I'll be presenting all of this on Wednesday at Open Repositories 2011,
in Austin, Texas.
Sam
That is great news!
>
> http://quixote.ch.cam.ac.uk/
>
> Right now it contains several hundred Gaussian calculations from Anna Croft,
> and will soon have some calculations from Henry Rzepa, and some crystal
> structures. Over the next few days I'm going to be putting quite a lot of
> effort into improving the search tools, and early next week we should be in
> a position where I can give you a simple script to launch a local repository
> on your machine, together with a CLI tool to deposit data to it.
>
> Right now the calculations' index pages just contain a few fairly arbitrary
> properties and parameters... as the parsers get developed further, and more
> information is formatted into compchem CML it will be straightforward to
> update these.
>
> This is where we need your help!
>
What I am most interested in - is there a web API I can use yet? I
would love simple API to upload, search, retrieve results etc. I could
then start working on a plugin to interact with this from Avogadro. I
think that would be very powerful for me. Are the raw log files, input
files etc stored with these too?
Great work Sam, look forward to any more details/documentation an available API.
Marcus
On 03/06/2011 21:48, Marcus D. Hanwell wrote:
> What I am most interested in - is there a web API I can use yet? I
> would love simple API to upload, search, retrieve results etc. I could
> then start working on a plugin to interact with this from Avogadro. I
> think that would be very powerful for me.

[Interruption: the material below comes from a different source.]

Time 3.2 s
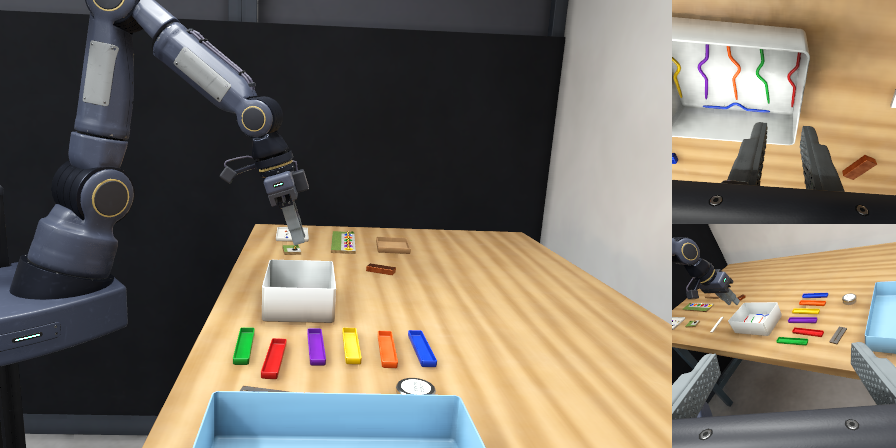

There are parts of a web api right now. All the data for the
collections / items is available via RDF. I haven't done anything about
JSON yet, but I haven't forgotten about it. I'll try to have a look at
adding something basic on the plane tomorrow.

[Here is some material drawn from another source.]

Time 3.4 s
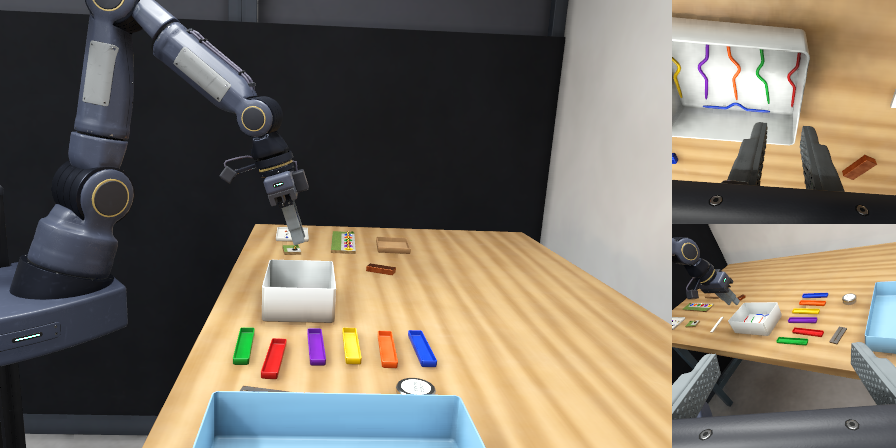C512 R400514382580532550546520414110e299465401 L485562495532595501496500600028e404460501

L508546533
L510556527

There's a SPARQL endpoint at http://quixote.ch.cam.ac.uk/sparql/ that
can be used to explore and search the RDF, and you can get the complete
RDF (xml/turtle/n3) descriptions of individual collections / items using
content negotiation.
e.g.
curl -H "Accept: text/n3" -L http://quixote.ch.cam.ac.uk/
<http://quixote.ch.cam.ac.uk/content/>
a <http://www.openarchives.org/ore/terms/Aggregation> .

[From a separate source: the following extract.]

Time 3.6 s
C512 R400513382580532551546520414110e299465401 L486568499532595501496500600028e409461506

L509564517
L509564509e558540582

<http://www.openarchives.org/ore/terms/aggregates>
<http://quixote.ch.cam.ac.uk/content/compchem/> ,
<http://quixote.ch.cam.ac.uk/content/crystallography/> .
...
curl -H "Accept: application/rdf+xml" -L
http://quixote.ch.cam.ac.uk/content/compchem/anna/1_50/
There is also an upload API (using SWORD - an extension of AtomPub to
handle packages of files) that I'll describe in more detail soon.
The big task so far have been getting the basic functionality and core
architecture sorted. As the system has developed its had to go through
a number of fairly major refactorings, but I'm pretty happy with the way
the system is structured now, and it has become much easier to add new
functionality.
> Are the raw log files, input files etc stored with these too?
The log files are all there (there's a bug in the templates right now,
so they're not linked from the HTML pages - but that will be fixed
soon), and they're listed in the RDF. I've only uploaded the log + CML
files so far, but other files can be included - the examples I've got at
the moment have about a dozen files per calculation, and I don't know
what most of them are!
> Great work Sam, look forward to any more details/documentation an available API.
Nothing much documented yet - that's my first task once I'm back from
the US, in a week or so's time.
Sam
Hi Marcus,There are parts of a web api right now. All the data for the collections / items is available via RDF. I haven't done anything about JSON yet, but I haven't forgotten about it. I'll try to have a look at adding something basic on the plane tomorrow.
On 03/06/2011 21:48, Marcus D. Hanwell wrote:
What I am most interested in - is there a web API I can use yet? I
would love simple API to upload, search, retrieve results etc. I could
then start working on a plugin to interact with this from Avogadro. I
think that would be very powerful for me.
The log files are all there (there's a bug in the templates right now, so they're not linked from the HTML pages - but that will be fixed soon), and they're listed in the RDF. I've only uploaded the log + CML files so far, but other files can be included - the examples I've got at the moment have about a dozen files per calculation, and I don't know what most of them are!Are the raw log files, input files etc stored with these too?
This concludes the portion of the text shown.